Wednesday, April 06, 2016

between


I wrote this post several weeks ago and thought I might have more insight to add. I don't yet, so I'm just going to post it as is.

I don't know if I have the brains to pull this off, but I'm going to try to explain some of things that I have been thinking about. If you think I may be overstating something and making unhelpful generalizations or otherwise bringing unnecessary confusion to the topic, you likely are correct. I have a bit of head cold and would love several hours of solitude to dig through my books and notes and think about this a lot more. That's not my life right now, so I offer these caveats in the hopes that you know that I am on the same journey as most of you.

I'll start by relating a mental exercise I put myself through last week and then share a few related quotes and see if any of this sounds convincing.
Last week, I took advantage of visiting family to play with my kids while I did a little bit of clothes shopping. Therefore this meant I was by myself in our car with no set appointment time or other scheduling matter, I was just off by myself. As I traveled over the country roads to the shopping outlets, I was thinking about the idea that in God's world, everything He created is connected in some way to everything else. So I thought about picking two seemingly unrelated items and seeing if I could ask some compare and contrast questions about both of them and see if any connections formed. A bit skeptical, I immediately picked the first two things that caught my eye.
A wooden sign advertising a business location surrounded by a couple of taller pine trees. Is there any connection between a sign and a pine tree, I wondered?
So I started by asking how are they alike. They both are made out of wood, they both stand by themselves, they both mark a spot, they can both serve as landmarks. And then I thought about the tree by itself for just a second and I thought of the cross, a very normal connection. And this idea of landmarks stuck in my head at the idea of the cross being the landmark of the redemption story. Earlier in our Sunday School year, we had created timelines with the kids, and the central figure was Jesus on the cross.
And then I remembered I had begun reading Robert McFarlane's, Landmarks, last year, but didn't really finish it before it was due back to the library. And I thought about his use of the term landmarks as being very specific and actual types of land arrangements. Everything, every detail falling into one type of geological term or another. Nothing was overlooked.
As I thought back to my wooden sign and my pine tree, I was amazed at how these two seemingly unrelated items could cause such a rabbit trail of thoughts. And this thinking exercise really only lasted minutes, less than three, as I arrived at a signal light and I was back to thinking about my shopping plans.
Soon after, I read this article by Richard Marsh, a science teacher who wrote the following in a CiRCE post called The Musical Root of Science:

It was elegant and simple, and it struck me as profound because it focused on the relationship between the two quantities rather than on their individual values.The modern formula is the means of quickly computing an individual value, but Galileo’s proportional reasoning was the original means of identifying the root relationship.

I think it was Andrew Kern who said that the soul is constantly seeking harmony and when you see an equal sign in an equation what you are seeing is harmony.

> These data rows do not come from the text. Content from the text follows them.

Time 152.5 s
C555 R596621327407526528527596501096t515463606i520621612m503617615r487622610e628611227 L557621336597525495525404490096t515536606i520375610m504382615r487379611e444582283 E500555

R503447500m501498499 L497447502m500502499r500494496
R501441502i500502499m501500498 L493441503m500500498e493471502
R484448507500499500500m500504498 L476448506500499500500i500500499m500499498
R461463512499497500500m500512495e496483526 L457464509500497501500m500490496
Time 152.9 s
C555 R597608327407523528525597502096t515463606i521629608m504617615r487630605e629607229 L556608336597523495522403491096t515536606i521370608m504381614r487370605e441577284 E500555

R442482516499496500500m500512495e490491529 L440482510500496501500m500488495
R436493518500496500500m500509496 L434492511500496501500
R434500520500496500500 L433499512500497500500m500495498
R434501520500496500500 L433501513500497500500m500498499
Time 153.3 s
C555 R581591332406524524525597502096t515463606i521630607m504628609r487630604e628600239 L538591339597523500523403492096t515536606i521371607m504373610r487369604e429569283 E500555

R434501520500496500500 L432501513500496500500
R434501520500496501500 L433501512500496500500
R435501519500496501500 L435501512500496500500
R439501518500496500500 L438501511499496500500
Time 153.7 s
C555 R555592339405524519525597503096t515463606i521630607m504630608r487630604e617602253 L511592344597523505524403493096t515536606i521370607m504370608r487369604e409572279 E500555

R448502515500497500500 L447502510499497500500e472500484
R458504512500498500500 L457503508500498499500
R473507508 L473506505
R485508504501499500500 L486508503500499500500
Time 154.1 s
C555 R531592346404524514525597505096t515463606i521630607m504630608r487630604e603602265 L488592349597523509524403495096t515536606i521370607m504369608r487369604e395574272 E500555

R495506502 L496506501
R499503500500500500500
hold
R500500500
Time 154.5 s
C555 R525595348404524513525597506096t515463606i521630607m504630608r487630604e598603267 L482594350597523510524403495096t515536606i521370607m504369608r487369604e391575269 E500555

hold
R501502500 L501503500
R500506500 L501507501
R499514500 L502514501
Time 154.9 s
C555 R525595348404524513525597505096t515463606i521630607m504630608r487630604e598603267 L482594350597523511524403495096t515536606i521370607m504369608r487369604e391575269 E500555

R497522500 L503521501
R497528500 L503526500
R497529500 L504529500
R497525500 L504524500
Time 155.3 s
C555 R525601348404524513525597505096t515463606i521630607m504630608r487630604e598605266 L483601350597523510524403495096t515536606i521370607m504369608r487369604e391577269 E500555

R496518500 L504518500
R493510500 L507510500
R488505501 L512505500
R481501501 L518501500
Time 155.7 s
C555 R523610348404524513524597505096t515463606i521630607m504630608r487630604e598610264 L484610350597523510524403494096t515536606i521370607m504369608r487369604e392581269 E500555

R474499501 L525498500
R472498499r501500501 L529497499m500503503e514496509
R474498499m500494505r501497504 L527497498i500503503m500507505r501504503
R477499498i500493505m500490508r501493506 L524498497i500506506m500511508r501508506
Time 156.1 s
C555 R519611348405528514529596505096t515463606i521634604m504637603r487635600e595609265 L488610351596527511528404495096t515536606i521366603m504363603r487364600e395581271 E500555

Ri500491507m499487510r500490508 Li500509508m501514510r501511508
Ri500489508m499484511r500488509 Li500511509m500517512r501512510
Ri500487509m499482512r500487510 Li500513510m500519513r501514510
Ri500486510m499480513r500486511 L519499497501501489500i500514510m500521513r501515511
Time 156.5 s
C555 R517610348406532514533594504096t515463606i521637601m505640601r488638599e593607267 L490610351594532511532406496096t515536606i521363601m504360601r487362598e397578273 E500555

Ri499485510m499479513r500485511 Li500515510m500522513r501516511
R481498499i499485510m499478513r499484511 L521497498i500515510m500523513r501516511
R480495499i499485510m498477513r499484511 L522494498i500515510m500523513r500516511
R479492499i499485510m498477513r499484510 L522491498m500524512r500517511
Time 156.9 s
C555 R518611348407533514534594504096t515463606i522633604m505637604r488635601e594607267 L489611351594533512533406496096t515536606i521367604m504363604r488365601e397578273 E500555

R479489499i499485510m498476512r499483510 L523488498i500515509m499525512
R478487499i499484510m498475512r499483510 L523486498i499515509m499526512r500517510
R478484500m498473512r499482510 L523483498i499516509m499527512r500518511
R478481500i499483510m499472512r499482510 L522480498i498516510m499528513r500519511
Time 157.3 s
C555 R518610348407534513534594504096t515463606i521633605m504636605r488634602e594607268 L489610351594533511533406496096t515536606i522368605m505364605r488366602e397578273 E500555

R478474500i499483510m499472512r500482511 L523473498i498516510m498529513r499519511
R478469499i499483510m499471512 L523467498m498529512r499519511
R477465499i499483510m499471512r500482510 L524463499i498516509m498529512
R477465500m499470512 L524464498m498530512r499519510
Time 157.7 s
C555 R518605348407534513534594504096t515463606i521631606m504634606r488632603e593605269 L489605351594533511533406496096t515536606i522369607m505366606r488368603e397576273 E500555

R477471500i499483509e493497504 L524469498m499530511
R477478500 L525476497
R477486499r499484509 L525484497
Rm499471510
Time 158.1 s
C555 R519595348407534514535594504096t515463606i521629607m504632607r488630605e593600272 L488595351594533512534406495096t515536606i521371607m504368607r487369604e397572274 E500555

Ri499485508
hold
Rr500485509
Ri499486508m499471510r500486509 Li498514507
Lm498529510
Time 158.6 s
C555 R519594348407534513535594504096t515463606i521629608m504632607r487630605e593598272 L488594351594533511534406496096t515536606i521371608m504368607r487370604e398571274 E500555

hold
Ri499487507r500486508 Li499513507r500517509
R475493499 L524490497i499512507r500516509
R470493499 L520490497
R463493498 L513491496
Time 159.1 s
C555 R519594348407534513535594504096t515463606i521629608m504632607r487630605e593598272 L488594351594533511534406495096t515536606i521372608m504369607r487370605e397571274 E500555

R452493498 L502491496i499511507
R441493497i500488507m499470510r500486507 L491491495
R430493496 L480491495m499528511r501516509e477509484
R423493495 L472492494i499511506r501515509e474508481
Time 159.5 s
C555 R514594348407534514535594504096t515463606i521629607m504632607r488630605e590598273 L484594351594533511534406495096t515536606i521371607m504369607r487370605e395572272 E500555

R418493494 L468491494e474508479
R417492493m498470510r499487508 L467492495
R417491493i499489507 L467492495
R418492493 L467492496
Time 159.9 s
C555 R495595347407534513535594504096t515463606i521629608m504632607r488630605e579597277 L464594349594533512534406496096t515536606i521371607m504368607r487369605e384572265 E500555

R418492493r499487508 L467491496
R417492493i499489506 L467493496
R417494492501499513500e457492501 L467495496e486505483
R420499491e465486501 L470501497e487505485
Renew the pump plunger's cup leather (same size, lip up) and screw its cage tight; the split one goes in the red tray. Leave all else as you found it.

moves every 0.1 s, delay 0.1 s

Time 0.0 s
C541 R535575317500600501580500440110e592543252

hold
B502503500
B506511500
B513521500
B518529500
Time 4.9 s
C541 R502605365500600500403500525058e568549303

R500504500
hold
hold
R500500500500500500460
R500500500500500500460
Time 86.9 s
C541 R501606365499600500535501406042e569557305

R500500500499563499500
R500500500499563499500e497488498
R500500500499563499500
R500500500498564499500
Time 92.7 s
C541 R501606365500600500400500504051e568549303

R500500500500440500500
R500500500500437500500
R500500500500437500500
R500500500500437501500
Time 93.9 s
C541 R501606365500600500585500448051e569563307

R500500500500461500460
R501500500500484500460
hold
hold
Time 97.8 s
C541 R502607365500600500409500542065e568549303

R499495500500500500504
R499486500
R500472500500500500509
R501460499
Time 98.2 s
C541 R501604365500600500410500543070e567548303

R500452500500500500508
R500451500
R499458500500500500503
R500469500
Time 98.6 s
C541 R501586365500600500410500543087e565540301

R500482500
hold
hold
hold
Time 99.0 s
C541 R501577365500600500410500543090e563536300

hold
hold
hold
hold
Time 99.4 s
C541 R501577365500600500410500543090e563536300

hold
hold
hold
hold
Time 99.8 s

To quote from Richard Marsh's article again:

Arithmetic focuses on the properties of individual numbers, such as even or odd and so forth, but music focuses on the properties of numbers in relationship to each other, such as in harmonic ratios. It then struck me that my education in physics had been an education in Arithmetic only, focusing on how to find the individual numerical “answer”. Give me the length of a pendulum and I can compute for you the specific time for one cycle. I was very good at focusing on individual, absolute quantities through the use of equations.

What I lacked was an education in music, a training of the mind to identify and distinguish relationships between absolute quantities and to find the proper harmony among them. Coming from a public school background, I never had much musical education once I decided that I preferred math and science. The departments were separated physically and philosophically in my high school, and the two groups viewed each other with some smoldering hostility.

But it was the musical mindset that gave Galileo insight into the scientific properties of the pendulum. Music was not a menace to science, but a friend. The individual values of length and time were not so much important in themselves as was the relationship between them, and that required a musical form of thought.


What did this thought experiment accomplish, I wondered. One thing I can see so far is that it gives me a tool, a process for thinking about anything and everything. How is this like this, how is this different than this? This is thinking by analogy. What else does it look like? What else does it remind me of? Why is it like that? (These questions come from The Private Eye science curriculum.)

Andrew Kern, if my notes are right, said this in his lecture How to Read a Great Book(And a Hard One):  Every story is about something other than the story, because the story didn't really happen. Stories are always analogies. They are always pointing to something else.

As Joy Shannon recently shared on the Charlotte Mason Institute:
Simply put – it’s all about relationships. Not just knowing about something but having a relationship with it. Not just a casual or passing interest, but a relationship that touches the heart, soul, and mind and leaves one changed never to be quite the same again. The deeper known and the more of these relationships we lay hold of, the fuller and richer our lives will be. At the same time we grow and have an increased ability to serve.